I usually take a peek at the Internet Traffic Report (ITR) a couple times a day as part of my routine and was a bit troubled by all of the red today:
I wanted to do some crunching on the data, and I deliberately do not have Word or Excel on my new MacBook Pro (for reasons I can detail if asked). A SELECT / CUT / PASTE into TextWrangler did not really thrill me and I knew there had to be a way to get non-marked-up, columnar data into a format I could mangle and share easily.
Enter, Google Shreadsheet’s importHTML
function.
If you don’t have the forumla bar enabled in Google Spreadsheets, just go to View->Formula Bar
to enable it.
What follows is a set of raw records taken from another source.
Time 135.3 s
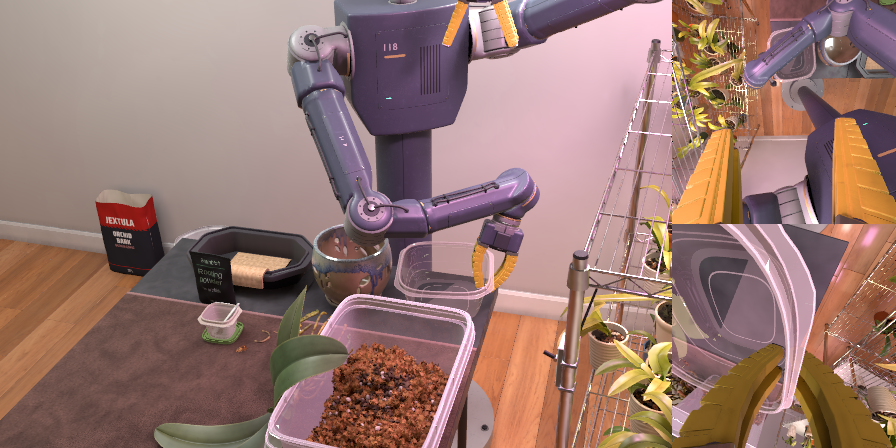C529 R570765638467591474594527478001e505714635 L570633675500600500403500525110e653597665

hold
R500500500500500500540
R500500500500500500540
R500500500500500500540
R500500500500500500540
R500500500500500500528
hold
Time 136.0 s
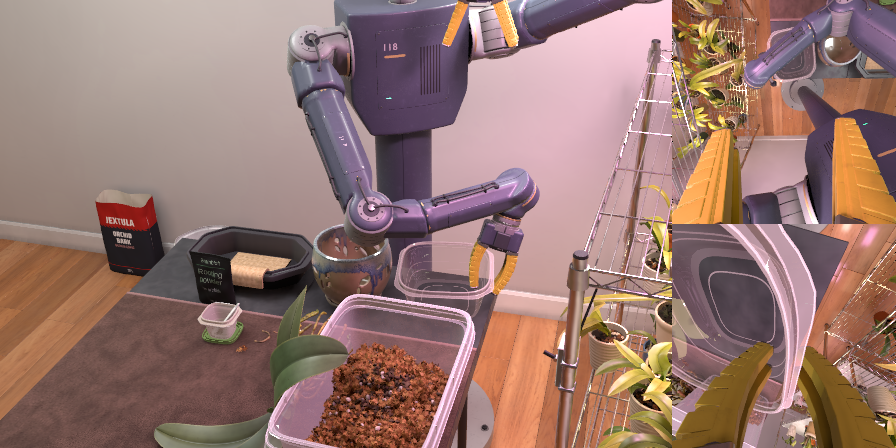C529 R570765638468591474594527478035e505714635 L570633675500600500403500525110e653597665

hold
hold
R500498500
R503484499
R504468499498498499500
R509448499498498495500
Once there, enter the following in the formula bar to get the data from the ITR into a set of columns that will auto-update every time you reference the sheet.
=importHTML("http://www.internettrafficreport.com/namerica.htm","table",0)
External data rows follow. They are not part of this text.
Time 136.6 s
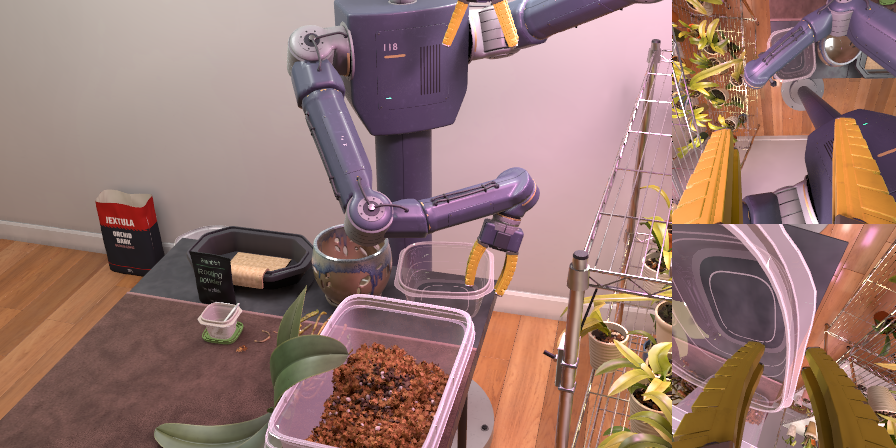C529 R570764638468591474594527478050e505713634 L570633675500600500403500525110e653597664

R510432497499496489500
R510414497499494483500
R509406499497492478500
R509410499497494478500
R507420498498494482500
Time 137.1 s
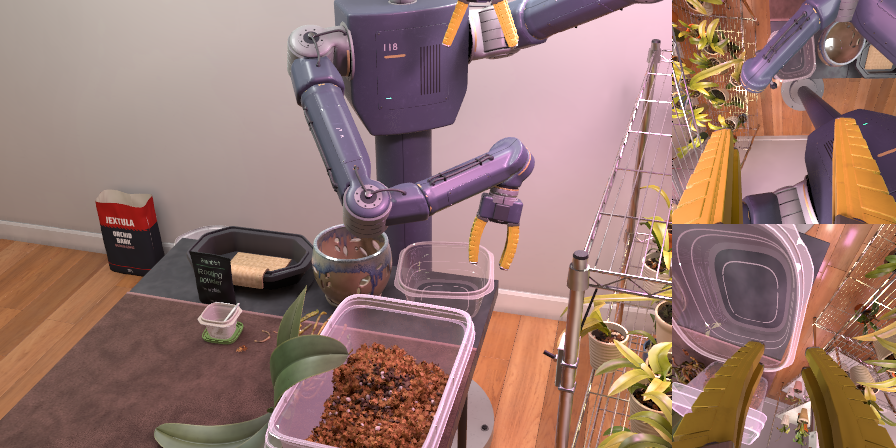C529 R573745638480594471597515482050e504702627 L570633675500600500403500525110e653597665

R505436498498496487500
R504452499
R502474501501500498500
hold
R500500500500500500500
(as you can see, it’s not case sensitive, either)
Yes, I know Excel can do this. I could have done a quick script whack the pasted data in TextWrangler. You can do something similar in R with htmlTreeParse
+ xpathApply
and Perl has HTML::TableContentParser
(and other handy modules), but this was a fast, easy way to get me to a point where I could do the basic analytics I wanted to perform (and, sometimes, all you need is quick & easy).